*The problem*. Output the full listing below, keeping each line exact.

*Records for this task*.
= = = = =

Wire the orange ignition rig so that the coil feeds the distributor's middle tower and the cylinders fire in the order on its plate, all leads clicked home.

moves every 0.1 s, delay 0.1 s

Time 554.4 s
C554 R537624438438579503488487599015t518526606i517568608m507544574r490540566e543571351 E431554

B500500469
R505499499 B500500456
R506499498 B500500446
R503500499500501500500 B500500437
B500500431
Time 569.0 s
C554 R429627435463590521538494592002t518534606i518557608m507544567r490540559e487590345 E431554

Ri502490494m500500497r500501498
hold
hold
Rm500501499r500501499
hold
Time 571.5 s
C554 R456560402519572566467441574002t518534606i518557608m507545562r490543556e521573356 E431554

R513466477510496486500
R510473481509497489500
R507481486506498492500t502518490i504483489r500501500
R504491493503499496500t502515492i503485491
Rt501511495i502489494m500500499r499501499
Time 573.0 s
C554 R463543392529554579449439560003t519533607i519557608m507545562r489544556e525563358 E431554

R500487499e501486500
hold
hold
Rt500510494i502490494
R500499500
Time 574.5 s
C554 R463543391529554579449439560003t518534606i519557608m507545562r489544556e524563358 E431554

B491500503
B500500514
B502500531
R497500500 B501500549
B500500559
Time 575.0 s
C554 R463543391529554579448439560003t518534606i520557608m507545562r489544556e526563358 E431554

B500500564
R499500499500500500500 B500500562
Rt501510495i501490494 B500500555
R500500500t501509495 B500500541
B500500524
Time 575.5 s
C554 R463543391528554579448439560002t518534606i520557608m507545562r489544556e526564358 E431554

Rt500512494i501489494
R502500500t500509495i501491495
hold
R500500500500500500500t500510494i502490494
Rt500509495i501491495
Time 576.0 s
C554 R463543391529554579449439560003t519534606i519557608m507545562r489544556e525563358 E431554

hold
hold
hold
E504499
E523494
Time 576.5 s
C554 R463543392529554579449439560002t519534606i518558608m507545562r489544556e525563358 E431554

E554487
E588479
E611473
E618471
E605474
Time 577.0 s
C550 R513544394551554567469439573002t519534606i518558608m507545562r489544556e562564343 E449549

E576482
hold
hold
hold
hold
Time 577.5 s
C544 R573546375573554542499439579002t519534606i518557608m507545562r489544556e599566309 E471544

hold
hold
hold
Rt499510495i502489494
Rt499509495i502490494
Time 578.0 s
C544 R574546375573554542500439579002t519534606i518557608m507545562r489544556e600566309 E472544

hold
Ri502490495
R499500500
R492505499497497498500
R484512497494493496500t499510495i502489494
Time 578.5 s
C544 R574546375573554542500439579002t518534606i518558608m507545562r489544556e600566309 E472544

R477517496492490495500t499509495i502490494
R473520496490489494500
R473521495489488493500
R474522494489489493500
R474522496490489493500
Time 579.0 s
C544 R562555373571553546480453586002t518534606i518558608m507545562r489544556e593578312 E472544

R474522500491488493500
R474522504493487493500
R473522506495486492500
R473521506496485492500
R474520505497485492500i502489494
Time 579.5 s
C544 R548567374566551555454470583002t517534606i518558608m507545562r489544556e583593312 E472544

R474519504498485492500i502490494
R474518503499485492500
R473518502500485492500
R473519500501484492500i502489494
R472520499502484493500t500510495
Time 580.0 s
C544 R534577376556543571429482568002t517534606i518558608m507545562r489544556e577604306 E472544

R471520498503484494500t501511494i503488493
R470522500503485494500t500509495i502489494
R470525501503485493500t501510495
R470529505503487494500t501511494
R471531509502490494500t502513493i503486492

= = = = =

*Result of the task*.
Wire the orange ignition rig so that the coil feeds the distributor's middle tower and the cylinders fire in the order on its plate, all leads clicked home.

moves every 0.1 s, delay 0.1 s

Time 554.4 s
C554 R537624438438579503488487599015t518526606i517568608m507544574r490540566e543571351 E431554

B500500469
R505499499 B500500456
R506499498 B500500446
R503500499500501500500 B500500437
B500500431
Time 569.0 s
C554 R429627435463590521538494592002t518534606i518557608m507544567r490540559e487590345 E431554

Ri502490494m500500497r500501498
hold
hold
Rm500501499r500501499
hold
Time 571.5 s
C554 R456560402519572566467441574002t518534606i518557608m507545562r490543556e521573356 E431554

R513466477510496486500
R510473481509497489500
R507481486506498492500t502518490i504483489r500501500
R504491493503499496500t502515492i503485491
Rt501511495i502489494m500500499r499501499
Time 573.0 s
C554 R463543392529554579449439560003t519533607i519557608m507545562r489544556e525563358 E431554

R500487499e501486500
hold
hold
Rt500510494i502490494
R500499500
Time 574.5 s
C554 R463543391529554579449439560003t518534606i519557608m507545562r489544556e524563358 E431554

B491500503
B500500514
B502500531
R497500500 B501500549
B500500559
Time 575.0 s
C554 R463543391529554579448439560003t518534606i520557608m507545562r489544556e526563358 E431554

B500500564
R499500499500500500500 B500500562
Rt501510495i501490494 B500500555
R500500500t501509495 B500500541
B500500524
Time 575.5 s
C554 R463543391528554579448439560002t518534606i520557608m507545562r489544556e526564358 E431554

Rt500512494i501489494
R502500500t500509495i501491495
hold
R500500500500500500500t500510494i502490494
Rt500509495i501491495
Time 576.0 s
C554 R463543391529554579449439560003t519534606i519557608m507545562r489544556e525563358 E431554

hold
hold
hold
E504499
E523494
Time 576.5 s
C554 R463543392529554579449439560002t519534606i518558608m507545562r489544556e525563358 E431554

E554487
E588479
E611473
E618471
E605474
Time 577.0 s
C550 R513544394551554567469439573002t519534606i518558608m507545562r489544556e562564343 E449549

E576482
hold
hold
hold
hold
Time 577.5 s
C544 R573546375573554542499439579002t519534606i518557608m507545562r489544556e599566309 E471544

hold
hold
hold
Rt499510495i502489494
Rt499509495i502490494
Time 578.0 s
C544 R574546375573554542500439579002t519534606i518557608m507545562r489544556e600566309 E472544

hold
Ri502490495
R499500500
R492505499497497498500
R484512497494493496500t499510495i502489494
Time 578.5 s
C544 R574546375573554542500439579002t518534606i518558608m507545562r489544556e600566309 E472544

R477517496492490495500t499509495i502490494
R473520496490489494500
R473521495489488493500
R474522494489489493500
R474522496490489493500
Time 579.0 s
C544 R562555373571553546480453586002t518534606i518558608m507545562r489544556e593578312 E472544

R474522500491488493500
R474522504493487493500
R473522506495486492500
R473521506496485492500
R474520505497485492500i502489494
Time 579.5 s
C544 R548567374566551555454470583002t517534606i518558608m507545562r489544556e583593312 E472544

R474519504498485492500i502490494
R474518503499485492500
R473518502500485492500
R473519500501484492500i502489494
R472520499502484493500t500510495
Time 580.0 s
C544 R534577376556543571429482568002t517534606i518558608m507545562r489544556e577604306 E472544

R471520498503484494500t501511494i503488493
R470522500503485494500t500509495i502489494
R470525501503485493500t501510495
R470529505503487494500t501511494
R471531509502490494500t502513493i503486492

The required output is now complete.